During your exam, the doctor should ask questions about your functioning and how it has changed since you have been in pain. She or he should also try to determine the level of pain you experience while at rest and during activities.
Many times depression accompanies back pain, especially chronic back pain. Your doctor should ask you if you have depression, anxiety, substance abuse or other types of problems currently or in your past.
Cognitive behavioral therapy is a short-term therapy focusing on identifying and changing the thinking patterns that bring unwanted results into our lives. It has a good reputation for helping people with chronic back pain to avoid disability. A study done in 2001 at the Orebro Medical Center in Sweden showed that cognitive-behavior group therapy can lower the risk of developing long-term disability in patients with chronic back pain.
Linton, S.J., & Andersson, T. (2000). Can chronic disability be prevented? A randomized trial of a cognitive-behavior intervention and two forms of information for patients with spinal pain. Spine, 25(21).
Woby, S.R., Roach, N.K., Urmston, M., & Watson, P.J. (2007). The relation between cognitive factors and levels of pain and disability in chronic low back pain patients presenting for physiotherapy. European Journal of Pain.

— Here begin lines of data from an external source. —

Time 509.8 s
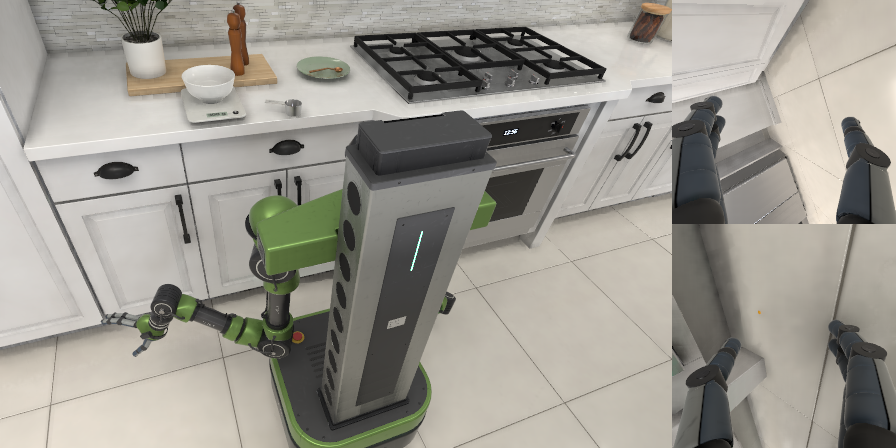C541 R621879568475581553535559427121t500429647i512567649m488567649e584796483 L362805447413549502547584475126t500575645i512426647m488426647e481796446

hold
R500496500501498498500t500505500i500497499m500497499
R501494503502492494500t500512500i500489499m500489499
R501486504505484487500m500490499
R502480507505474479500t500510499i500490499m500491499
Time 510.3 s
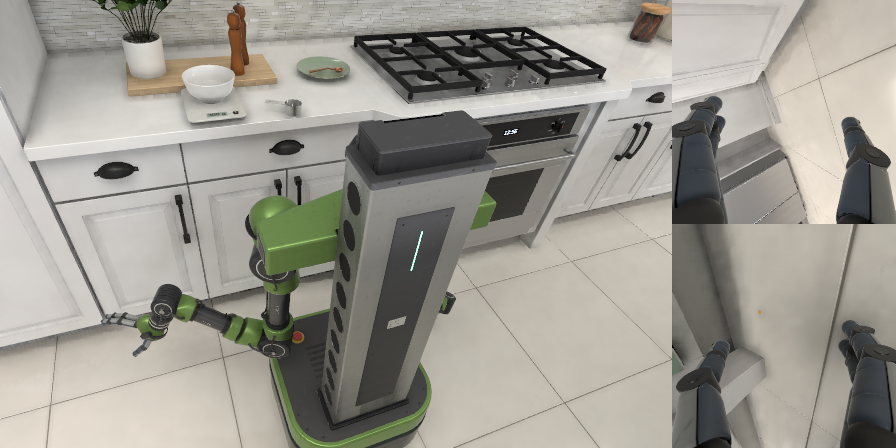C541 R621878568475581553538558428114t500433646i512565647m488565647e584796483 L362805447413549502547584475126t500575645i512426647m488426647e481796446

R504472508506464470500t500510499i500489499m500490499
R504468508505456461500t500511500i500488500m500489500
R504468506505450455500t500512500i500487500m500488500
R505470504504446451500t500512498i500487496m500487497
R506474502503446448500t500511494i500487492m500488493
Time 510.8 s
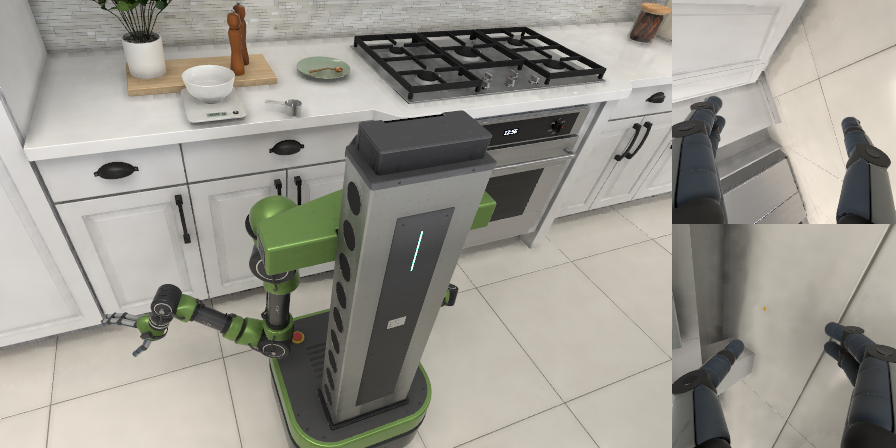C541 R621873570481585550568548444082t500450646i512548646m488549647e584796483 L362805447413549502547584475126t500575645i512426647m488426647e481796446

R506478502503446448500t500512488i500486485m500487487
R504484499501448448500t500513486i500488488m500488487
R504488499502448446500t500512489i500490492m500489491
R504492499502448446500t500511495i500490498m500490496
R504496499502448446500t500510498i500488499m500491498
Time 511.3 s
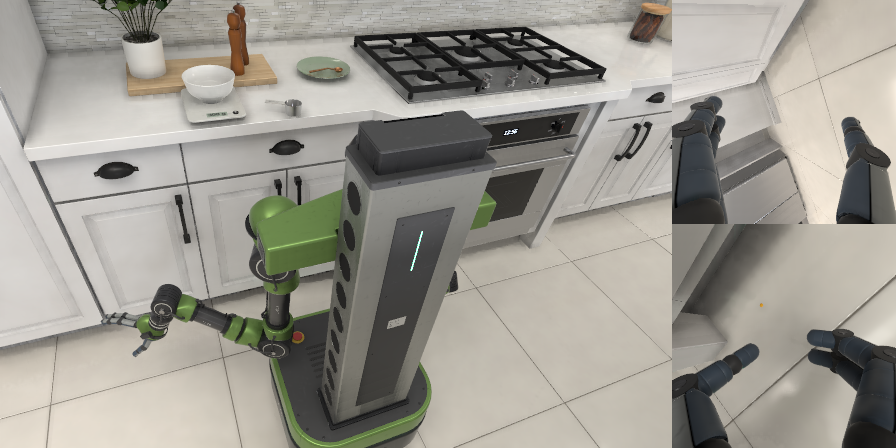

Gould, H.J. III, M.D., Ph.D. (2007). Understanding Pain. Saint Paul, MN: Demos.
Melzack, R. (1975). The McGill Pain Questionnaire: major properties and scoring method. Pain, 1(3).
Melzack, R. (1987). The short-form McGill Pain Questionnaire. Pain. August 30(2).
Registered Nurses Association of Ontario (RNAO). Assessment and management of pain. Toronto (ON): Registered Nurses Association of Ontario (RNAO); 2002 Nov.
Institute for Clinical Systems Improvement (ICSI). Assessment and management of chronic pain. Bloomington (MN): Institute for Clinical Systems Improvement (ICSI); 2005 Nov.
Menefee, L. Katz, N. 2003 The PainEDU.org Manual: A Clinical Companion. Newton, MA.